Seq is the primary interface for the seq package. Seqs should be thought of as a stateless lazily computed collection of elements. Operations that force traversing or computation of the Seq are said to "execute" the Seq. As a rule of thumb any method that returns a Slice will execute that part of the Seq. For example, seq.Take(7) executes the first 7 elements and returns them in a Slice, and the rest of the Seq is untouched and returned as a tail Seq. Any method that executes the Seq must document it explicitly.

Seq implementations that are not stateless or lazy must explicitly document that they are stateful and/or eager.

func ChanOf 

func ChanOf[T any](ch chan T) Seq[T]

ChanOf returns a Seq that reads a channel until it is closed.

func ConcatOf 

func ConcatOf[T any](seqs ...Seq[T]) Seq[T]

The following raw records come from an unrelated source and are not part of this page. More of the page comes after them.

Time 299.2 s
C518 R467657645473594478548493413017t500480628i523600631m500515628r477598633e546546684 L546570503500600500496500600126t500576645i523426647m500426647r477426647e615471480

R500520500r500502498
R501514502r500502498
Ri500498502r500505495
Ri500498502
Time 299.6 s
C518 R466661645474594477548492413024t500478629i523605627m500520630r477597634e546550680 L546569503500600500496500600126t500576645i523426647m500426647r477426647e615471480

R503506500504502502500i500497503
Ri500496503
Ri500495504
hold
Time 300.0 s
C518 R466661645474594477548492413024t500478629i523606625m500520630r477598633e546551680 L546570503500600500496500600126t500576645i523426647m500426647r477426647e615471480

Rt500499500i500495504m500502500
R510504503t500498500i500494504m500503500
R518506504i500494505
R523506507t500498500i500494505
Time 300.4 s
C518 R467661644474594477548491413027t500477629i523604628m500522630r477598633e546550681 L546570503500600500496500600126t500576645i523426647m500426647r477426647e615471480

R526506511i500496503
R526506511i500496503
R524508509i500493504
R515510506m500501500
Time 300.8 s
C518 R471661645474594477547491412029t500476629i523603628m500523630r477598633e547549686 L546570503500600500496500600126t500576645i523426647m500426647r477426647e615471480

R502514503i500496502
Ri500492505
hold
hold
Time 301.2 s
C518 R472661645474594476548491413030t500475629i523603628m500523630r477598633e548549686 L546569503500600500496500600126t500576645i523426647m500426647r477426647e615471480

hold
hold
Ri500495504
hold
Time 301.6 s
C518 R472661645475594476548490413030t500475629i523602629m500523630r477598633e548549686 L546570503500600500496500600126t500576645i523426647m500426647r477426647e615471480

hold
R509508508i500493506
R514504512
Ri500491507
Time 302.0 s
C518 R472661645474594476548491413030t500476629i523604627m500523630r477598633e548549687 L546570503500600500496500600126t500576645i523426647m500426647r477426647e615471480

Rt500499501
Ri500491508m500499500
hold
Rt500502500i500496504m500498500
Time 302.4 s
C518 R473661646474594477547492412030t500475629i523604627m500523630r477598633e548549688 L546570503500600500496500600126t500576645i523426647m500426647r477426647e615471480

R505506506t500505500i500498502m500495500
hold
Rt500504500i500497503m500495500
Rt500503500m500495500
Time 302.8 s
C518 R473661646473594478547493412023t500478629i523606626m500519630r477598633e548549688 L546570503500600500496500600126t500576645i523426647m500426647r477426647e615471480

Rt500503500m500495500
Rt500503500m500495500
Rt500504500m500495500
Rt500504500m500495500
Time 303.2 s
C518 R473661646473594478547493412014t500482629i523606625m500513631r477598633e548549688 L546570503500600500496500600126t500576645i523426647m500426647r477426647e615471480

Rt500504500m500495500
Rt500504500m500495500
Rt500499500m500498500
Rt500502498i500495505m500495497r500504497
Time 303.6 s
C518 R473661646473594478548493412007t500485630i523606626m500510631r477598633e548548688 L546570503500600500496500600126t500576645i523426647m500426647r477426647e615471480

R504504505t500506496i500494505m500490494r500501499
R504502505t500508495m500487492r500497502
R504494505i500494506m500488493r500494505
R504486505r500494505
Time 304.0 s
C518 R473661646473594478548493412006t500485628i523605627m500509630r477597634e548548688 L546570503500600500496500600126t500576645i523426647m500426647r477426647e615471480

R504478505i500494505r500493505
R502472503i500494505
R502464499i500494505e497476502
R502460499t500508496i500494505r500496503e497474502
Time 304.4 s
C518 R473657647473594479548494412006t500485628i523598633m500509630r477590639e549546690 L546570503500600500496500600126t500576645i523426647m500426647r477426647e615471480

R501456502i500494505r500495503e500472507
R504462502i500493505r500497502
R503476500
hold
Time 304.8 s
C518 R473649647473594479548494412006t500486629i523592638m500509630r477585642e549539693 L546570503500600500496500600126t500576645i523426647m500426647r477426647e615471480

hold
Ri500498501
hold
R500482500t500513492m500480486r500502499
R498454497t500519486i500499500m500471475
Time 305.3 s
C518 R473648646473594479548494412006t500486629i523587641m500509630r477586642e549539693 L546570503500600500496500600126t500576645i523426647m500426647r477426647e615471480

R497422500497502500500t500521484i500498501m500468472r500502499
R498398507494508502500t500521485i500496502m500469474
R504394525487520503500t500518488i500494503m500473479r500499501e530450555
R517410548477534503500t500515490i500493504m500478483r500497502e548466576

ConcatOf wraps a collection of seqs as one contiguous lazy seq. See also FlattenOf and PrependOf.

func Constant 

func Constant[T any](t T) Seq[T]

Constant returns an infinite Seq that repeats the same value.

func Empty 

func Empty[T any]() Seq[T]

Empty returns an empty seq

func ErrorOf 

func ErrorOf[T any](err error) Seq[T]

ErrorOf creates an "error sequence". An error sequence is empty and always returns itself. Calling Seq.First() returns an error Opt. If the error argument is nil or opt.ErrEmpty a non-error empty seq is returned.

func FlattenOf 

func FlattenOf[T any](seqs Seq[Seq[T]]) Seq[T]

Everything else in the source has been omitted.